On day five it hit me. She had not had one of her typical autonomic symptoms the whole time she’d been on BiPAP. Could it be this simple? Could some extra respiratory support fix my baby?
I asked the PICU doctor but he really didn’t know. I scheduled appointments with all of her other doctors who might know. Each of them agreed it might be connected but they couldn’t say for sure.
And just like that I did a complete 180. I wasn’t pushed into the trach surgery. I ASKED for the trach surgery. I came to terms with it in my own time and followed through without a second thought.
Charlie’s autonomic symptoms are well controlled now and she is off the oxycodone. She is 6 1/2 years old and has had the trach for two years now. She is positively thriving! Does this mean all kids like her will benefit? Of course not! But here is what I’ve learned:
When considering the trach, you have to look at more than just the respiratory status of your child. You have to look at his or her health as a whole system working together.
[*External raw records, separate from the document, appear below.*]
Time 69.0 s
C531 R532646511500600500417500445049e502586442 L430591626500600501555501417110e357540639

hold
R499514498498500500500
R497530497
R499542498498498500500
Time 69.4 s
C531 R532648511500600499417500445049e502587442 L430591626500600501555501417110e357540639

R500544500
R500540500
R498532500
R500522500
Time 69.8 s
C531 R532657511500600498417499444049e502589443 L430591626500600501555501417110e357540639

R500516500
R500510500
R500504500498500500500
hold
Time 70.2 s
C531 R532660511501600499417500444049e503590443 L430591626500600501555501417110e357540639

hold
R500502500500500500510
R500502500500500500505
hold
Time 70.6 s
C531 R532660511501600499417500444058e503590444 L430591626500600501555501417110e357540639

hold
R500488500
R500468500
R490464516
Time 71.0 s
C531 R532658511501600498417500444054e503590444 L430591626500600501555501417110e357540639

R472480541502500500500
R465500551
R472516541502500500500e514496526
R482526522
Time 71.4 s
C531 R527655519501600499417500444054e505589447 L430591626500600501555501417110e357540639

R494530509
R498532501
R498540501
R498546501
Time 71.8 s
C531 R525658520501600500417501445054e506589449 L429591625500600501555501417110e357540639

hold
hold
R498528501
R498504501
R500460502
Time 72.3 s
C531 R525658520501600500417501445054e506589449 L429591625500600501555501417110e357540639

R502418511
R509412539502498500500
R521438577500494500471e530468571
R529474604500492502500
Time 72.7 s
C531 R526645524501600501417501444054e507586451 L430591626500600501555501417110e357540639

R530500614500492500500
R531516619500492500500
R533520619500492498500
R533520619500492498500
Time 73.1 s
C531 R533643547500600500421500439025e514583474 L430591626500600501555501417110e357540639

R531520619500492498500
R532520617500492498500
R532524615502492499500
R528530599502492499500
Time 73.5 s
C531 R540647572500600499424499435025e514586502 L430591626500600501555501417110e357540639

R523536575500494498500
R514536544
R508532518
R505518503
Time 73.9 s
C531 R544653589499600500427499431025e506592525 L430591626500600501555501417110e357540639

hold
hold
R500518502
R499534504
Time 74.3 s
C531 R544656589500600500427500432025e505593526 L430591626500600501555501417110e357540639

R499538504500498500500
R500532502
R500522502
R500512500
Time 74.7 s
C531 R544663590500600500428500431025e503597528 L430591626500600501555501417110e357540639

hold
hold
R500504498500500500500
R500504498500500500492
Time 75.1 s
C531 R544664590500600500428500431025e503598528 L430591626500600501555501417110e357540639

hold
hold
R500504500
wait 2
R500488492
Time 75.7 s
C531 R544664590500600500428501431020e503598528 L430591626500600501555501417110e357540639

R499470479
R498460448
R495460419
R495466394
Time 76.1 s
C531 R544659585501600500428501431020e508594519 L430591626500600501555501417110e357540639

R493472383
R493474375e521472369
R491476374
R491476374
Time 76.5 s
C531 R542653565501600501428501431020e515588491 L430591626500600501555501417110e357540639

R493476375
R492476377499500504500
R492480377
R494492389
A trach can affect more than just their breathing, both in good and bad ways (in our case, mostly good!). Take everything into consideration, but also try to imagine all the good things that could come from it that the doctors may not have mentioned because they just don’t know. They don’t see the little bits of progress afterwards, and even if they do…they may not connect progress to the trach. To them, it may seem coincidental. But as parents, we know when our children benefit from a procedure directly, even if it isn’t on the list of “official benefits.”
The trach really isn’t as scary as we imagine it to be. Really! We have to learn everything about our child’s care…this is just one more thing. It seems scarier because it is the airway, but given enough time and practice, you become a pro. Don’t feel like a pro yet? Tell them you need more time before discharge! Ask for more help! I promise they won’t send home a struggling parent. Take your time and know that you will get the hang of it, just like everything else.
We do have to use the ventilator for Charlie sometimes while out and about. It comes in a nifty little bag and it just hangs on the back of her wheelchair. You can plug it in anywhere. It’s really not a big deal. Most kids won’t need a ventilator, but for those who do, it will not prevent you from doing things as a family. I was SO worried about the ventilator. But it’s not so scary once you get used to it.
The trach is just one more thing to accessorize. I’ve made cute cloth trach pads and trach ties. Why not have fun with it?
It’s really nice that she doesn’t have sores under her nose and around her ears from the nasal cannula all the time now. Really, sometimes I think that is the best part about the trach. I hated that stupid oxygen tubing gunking up her beautiful face!